The report details the school’s repeated failures to pass inspections carried out by the Independent Schools Inspectorate and Ofsted. In 2019 the college’s interim head resigned after a snap inspection found child protection risks including bullying and poor leadership. In 2020 the college was temporarily barred from taking on new pupils by the Department for Education, and in 2021 an Ofsted inspection rated its leadership as inadequate and reported that “some younger pupils with identified [special needs] engaged in sexual activity during the school day while not supervised sufficiently well”.

Ampleforth inquiry finds alleged serious abuse against pupils in last 10 years

Allegations about monks and staff at North Yorkshire private school were shared with Charity Commission

https://www.theguardian.com/education/article/2024/jul/12/ampleforth-inquiry-finds-alleged-serious-abuse-against-pupils-in-last-10-years

Roselilyfreesia · 20/10/2024 08:05

it is always important to read up on things but I promise you none of us would choose to send our children to a school where we had any concerns about safeguarding currently. What happened was devastating but everyone is very open about it, the new staff brought in have been superb and standards are extremely high.

Whichever schools you choose to look at for your DC go and speak with current parents and current staff, and talk to your children about things so they know they can talk to you about anything.

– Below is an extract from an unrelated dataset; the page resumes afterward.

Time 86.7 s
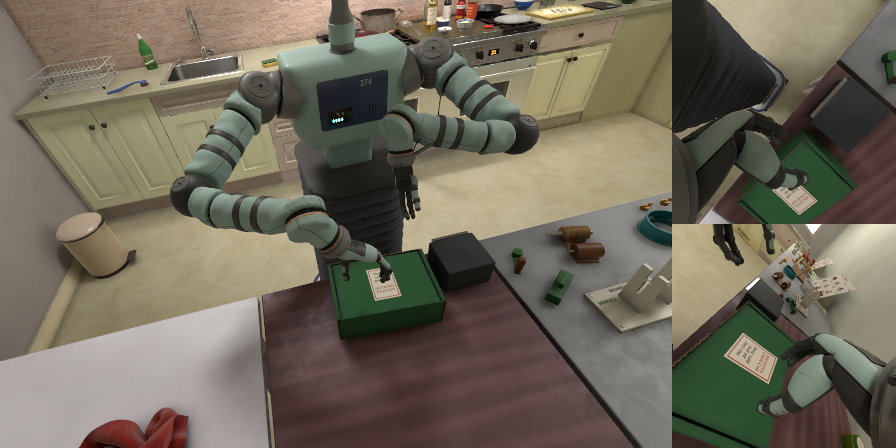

sheep73 · 24/10/2024 07:49

Our son did Flexi boarding for two years at his request and is now weekly boarding. Weekly boarding is enough for us but each family has their own challenges. We are doing it due to geography.

As for fncking your kids up.. all families are different. We know one family who work all hours and their son is gaming and day and night with no bedtime. I'd say it's not ideal parenting. We also know a single parent who really struggles to look after her two girls. She often misses sports day, parents evening etc. she is totally unreliable and often forgets to pick them up. My husband thinks she is on drugs or an alcoholic. Who knows. But she is a fairly crap parent I'd say. The girls are now boarding and everyone is much happier. The dad lives in another country and sees the girls once a year..

Cornygirl · 01/11/2024 14:45

We sent ours to a West Country boarding prep for yrs 7 and 8 in preparation for Radley and it has been the best thing we could have done, I think they would have found it very difficult without that in between step. Different circumstances, but in your position I would definitely consider it. One thing to consider is whether you want a prep with flexi boarding or full. London friends sent their son to Ludgrove, it is full boarding but has exeats more often than most preps (every other weekend I believe), so they are home every 10 days or so, and easy to get to from London for matches etc. I rather wish we had done this as I love the way they are all in, or all out. Our prep school is incredible but has just changed from full boarding to flexi and so a lot of children are now out at weekends. I wanted ours to get the experience of being in at weekends as that is what they will have at senior school. Having said that, we are appreciating being able to go up and watch a match and take them out on the odd Wednesday night… I suppose it depends what works for you.